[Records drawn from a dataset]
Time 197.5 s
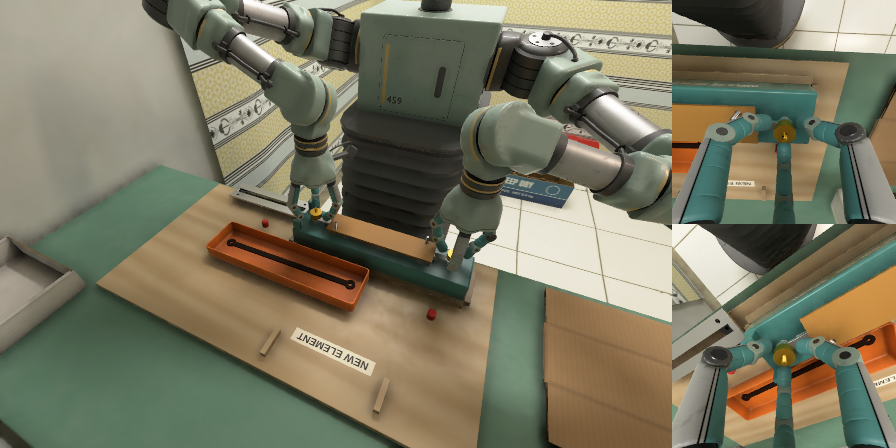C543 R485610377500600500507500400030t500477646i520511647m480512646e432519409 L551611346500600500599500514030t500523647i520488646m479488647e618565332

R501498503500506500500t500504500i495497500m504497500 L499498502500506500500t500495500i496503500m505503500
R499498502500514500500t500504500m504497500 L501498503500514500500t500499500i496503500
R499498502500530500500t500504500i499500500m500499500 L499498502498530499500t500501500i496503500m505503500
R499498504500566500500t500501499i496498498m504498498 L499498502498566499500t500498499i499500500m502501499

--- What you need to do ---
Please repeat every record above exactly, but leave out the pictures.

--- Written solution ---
Time 197.5 s
C543 R485610377500600500507500400030t500477646i520511647m480512646e432519409 L551611346500600500599500514030t500523647i520488646m479488647e618565332

R501498503500506500500t500504500i495497500m504497500 L499498502500506500500t500495500i496503500m505503500
R499498502500514500500t500504500m504497500 L501498503500514500500t500499500i496503500
R499498502500530500500t500504500i499500500m500499500 L499498502498530499500t500501500i496503500m505503500
R499498504500566500500t500501499i496498498m504498498 L499498502498566499500t500498499i499500500m502501499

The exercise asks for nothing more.